A Female Charitable and Praying Society in Westford, Otsego County, N.Y. Cash twenty dollars

  Some might set a little scene:

  Mr. H. N. Crosby of N. East (N.Y.) is thanked for his generosity to the scholars of the institution, at the time of his exhibition of a number of interesting, living animals at Cornwall………. he giving of 340 cents

  Many were in-kind gifts, not cash:

  Mr. Samuel Street of Goshen: 4½ bu. of potatoes, 50 lbs of veal

  1 bushel of white beans from a missionary field

  9 bushels of garden vegetables estimated at 2 dollars

  One shirt given on his deathbed by William R. Hawley

  Scaghticoke tribe of Indians, Sophia Rice: one sailor coat

  A quantity of straw hats

  Cloth for a pair of pantaloons

  Quills, 1 ream of paper

  1 bureau, 1 breakfast table, 1 doz. candle snuffers

  Rollins Ancient History in 8 handsome volumes

  Tyringham, Mass., a few ladies of the society of the Rev. Mr. Dow, 1 bed quilt, 1 shirt, 1 vest, 2 pair of socks, also 1 blanket from Miss Thankful Brown

  Some were given as labor performed:

  Sewing $ 1.12

  Tailoring 3.00

  Grinding 3 new axes

  These bits—they are no more than that, and just a tiny fraction of the whole—suggest how deeply interest in the Mission School would permeate everyday life in the outside world. Towns and villages in at least a dozen different states; taverns, factories, churches, private homes; farming, cider making, weddings, holiday celebrations, circus exhibitions, prize lotteries; individuals of every rank and station, from gentlemen dubbed “Esquire,” to penurious widows and small children, to Indians and colored folk: All were represented here. Moreover, “innumerable local societies formed for the aid of the enterprise.” Variously called “Owhyhean [Hawaiian],” “Ladies Aid,” “Dorcas,” “Young People’s Mite,” and so on, all would serve to funnel valuable assistance directly into school coffers.

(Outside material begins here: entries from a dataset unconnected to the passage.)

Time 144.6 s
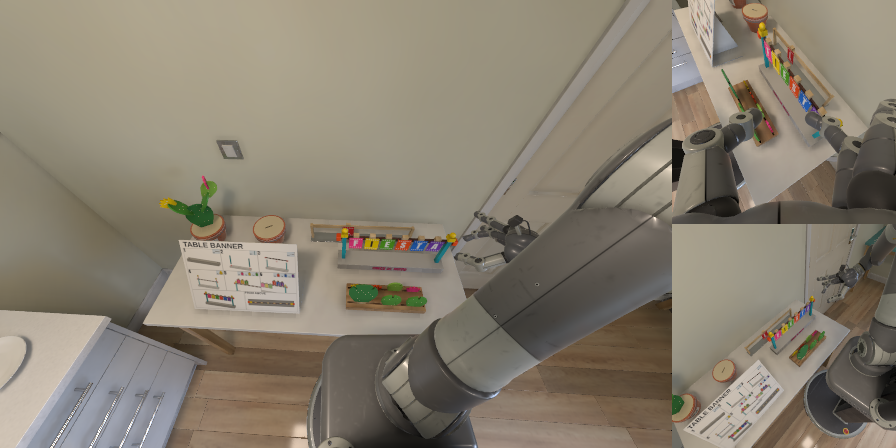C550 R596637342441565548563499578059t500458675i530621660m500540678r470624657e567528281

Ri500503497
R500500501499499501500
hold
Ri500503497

  As news spread, the range of donors widened steadily—including, among others, the new president of Yale College (Timothy Dwight had recently died), a large group of “concerned students” at Princeton, and “the girls of Miss Pierce’s School at Litchfield.” A collection in Charleston, South Carolina, raised nearly $400. Overseas contributions came from “a Liverpool gentleman” and another in Cuba. Sometimes a published list would conclude with a special plea from Stone, designed to shape the next round of donations. For example: “Shoes and boots of a strong texture, and hats also are wanted more than any other articles.” Or: “As the colder season will soon commence, cloth and garments suitable for winter are solicited.” The “friends” and supporters would read, would take to heart, would respond accordingly.18

  Alongside the accounts of donations, so carefully recorded one by one, were others that periodically summed the receipts. One such, from a year and a half after the school’s founding, was focused on bedding and “vestitures” (clothing); its forty-four categories included the following: “13 feather beds [mattresses], 63 linen sheets, 66 quilts, 135 pillow cases, 31 coats (partly worn), 61 pantaloons (partly worn), 137 vests (partly worn), 270 pairs of stockings, 79 shirts, 49 cravats, 6 surtouts [overcoats], 5 pairs of suspenders, 58 towels, 4 shaving soaps.” (One special curiosity here: 2 buffalo skins.)

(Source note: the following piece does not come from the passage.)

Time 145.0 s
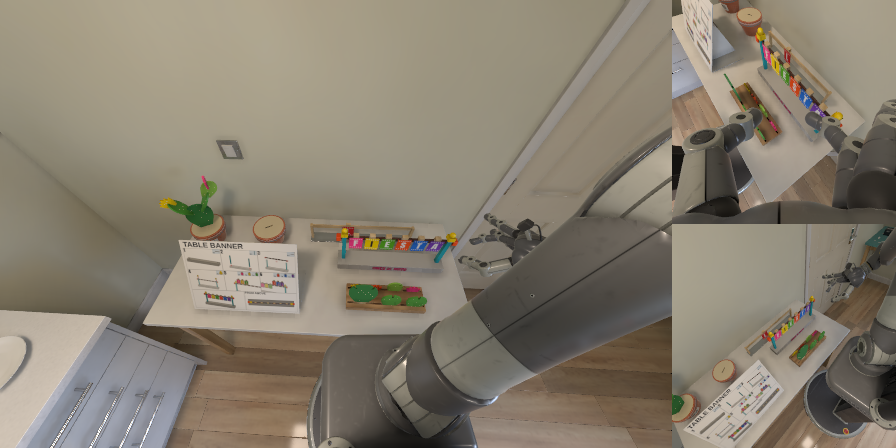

  The various lists, taken together, afford a glimpse of life inside the school. The furnishings they included—bureaus, breakfast tables, and the like—suggest a domestic environment closely fitted to mainstream American models; likewise the accessories, right down to lowly “candle snuffers.” The clothing, too, expressed local taste and preference. (Some may have come literally off the backs of previous wearers—for example, the shirt given by a man “on his death-bed.”) The foods—meat, potatoes, beans, garden vegetables—were staples of New England diet. Nothing at all acknowledged an alien element. To visit the school would mean encountering things known and familiar, with the crucial exception of the persons of the scholars themselves. But these, too, could be remade in time—which was, of course, the point of it all.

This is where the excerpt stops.